Scientists use organoid model to identify potential new treatment for pancreatic cancer

A drug screening system that models cancers using lab-grown tissues called organoids has helped uncover a promising target for future pancreatic cancer treatments, according to a new study led by researchers at Weill Cornell Medicine.

In the study, published December 26 in Stem cell, scientists tested more than 6,000 compounds on their pancreatic tumor organoids, which contain a common mutation that causes pancreatic cancer. They identified a compound – an existing heart drug called perhexiline maleate – that potently inhibits the growth of organoids.

The researchers found that the carcinogenic mutation in the organoids forces abnormally high cholesterol production, which the drug largely reverses.

“Our results identify overactive cholesterol synthesis as a targetable vulnerability in most pancreatic cancers,” said study co-senior author Dr. Todd Evans, vice chair of surgical research, Peter I. Pressman MD Professor of Surgery and a member of the Hartman Institute for Therapeutic Organ Regeneration at Weill Cornell Medicine.

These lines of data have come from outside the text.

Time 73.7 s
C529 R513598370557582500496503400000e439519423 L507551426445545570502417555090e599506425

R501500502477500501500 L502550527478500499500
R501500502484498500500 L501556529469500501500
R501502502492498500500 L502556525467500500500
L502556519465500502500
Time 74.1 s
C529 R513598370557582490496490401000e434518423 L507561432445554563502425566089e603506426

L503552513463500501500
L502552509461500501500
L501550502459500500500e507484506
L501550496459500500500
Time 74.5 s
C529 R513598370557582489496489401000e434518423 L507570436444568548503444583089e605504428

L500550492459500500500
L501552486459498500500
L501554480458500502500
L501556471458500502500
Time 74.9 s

“This study also highlights the value of using genetically well-defined organoids to model cancer and discover new treatment strategies,” said co-senior author Dr. Shuibing Chen, director of the Center for Genomic Health , of the Kilts Family Professor Surgery and member. from the Hartman Institute for Therapeutic Organ Regeneration at Weill Cornell Medicine.

A screening system based on tumor organoids

Organoids have become popular tools for studying healthy and diseased tissues. They can be made from human or animal tissue, they can recreate much of the complex architecture of an organ, and they can be genetically modified for precision modeling. Organoids can also model specific tumor types with their cancer-causing genetic mutations. Indeed, when these tumor organoids are derived from human tissues, they have the potential to model human cancers better than any animal model.

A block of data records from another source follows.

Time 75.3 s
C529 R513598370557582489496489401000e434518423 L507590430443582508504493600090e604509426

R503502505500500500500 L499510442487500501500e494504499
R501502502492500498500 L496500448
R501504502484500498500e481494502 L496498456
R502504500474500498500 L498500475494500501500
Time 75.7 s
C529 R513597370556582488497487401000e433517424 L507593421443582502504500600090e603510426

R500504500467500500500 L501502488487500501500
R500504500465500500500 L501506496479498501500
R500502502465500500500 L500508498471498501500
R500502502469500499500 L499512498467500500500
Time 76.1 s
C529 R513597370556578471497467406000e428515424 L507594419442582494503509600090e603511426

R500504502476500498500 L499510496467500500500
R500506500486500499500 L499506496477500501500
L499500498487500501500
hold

In the study, researchers established an automated organoid-based drug screening system for the most common form of pancreatic cancer, pancreatic ductal adenocarcinoma (PDAC), one of the most incurable cancers and the most deadly. The organoids, made from normal mouse pancreatic tissue, were engineered to contain diverse sets of mutations known to cause human pancreatic tumors. All organoids contained KrasG12D, the mouse version of a mutant cancer-causing gene found in most cases of PDAC.

The researchers tested a library of more than 6,000 compounds, including FDA-approved drugs, on the organoids, identifying several that could significantly disrupt their growth. The best of these was perhexiline maleate, an older drug used to treat angina. A modest dose of the drug blocked the growth of all KrasG12D-containing organoids, destroying some of them outright within days, while having no negative impact on healthy organoids lacking the mutation. The drug had similar effects against human and mouse PDAC-derived tumor organoids transplanted into mice, as well as against human tumor organoids carrying other types of Kras mutations.

By comparing gene activity patterns in treated and untreated organoids, researchers found that cancer-associated mutant Kras significantly increases cholesterol production in organoid cells and that perhexiline maleate antagonizes this effect by inhibiting a key regulatory factor in the cholesterol metabolic pathway called SREBP2.

Cholesterol, an emerging cancer target

The discovery of the role of cholesterol was not entirely surprising, since cholesterol is an essential element used in the manufacture of new cells and a promoter of cell survival; it is already known to be an important factor in the malignant growth of certain other tumors, notably lung tumors. Now, the results suggest that targeting it could be an effective new treatment strategy for PDAC.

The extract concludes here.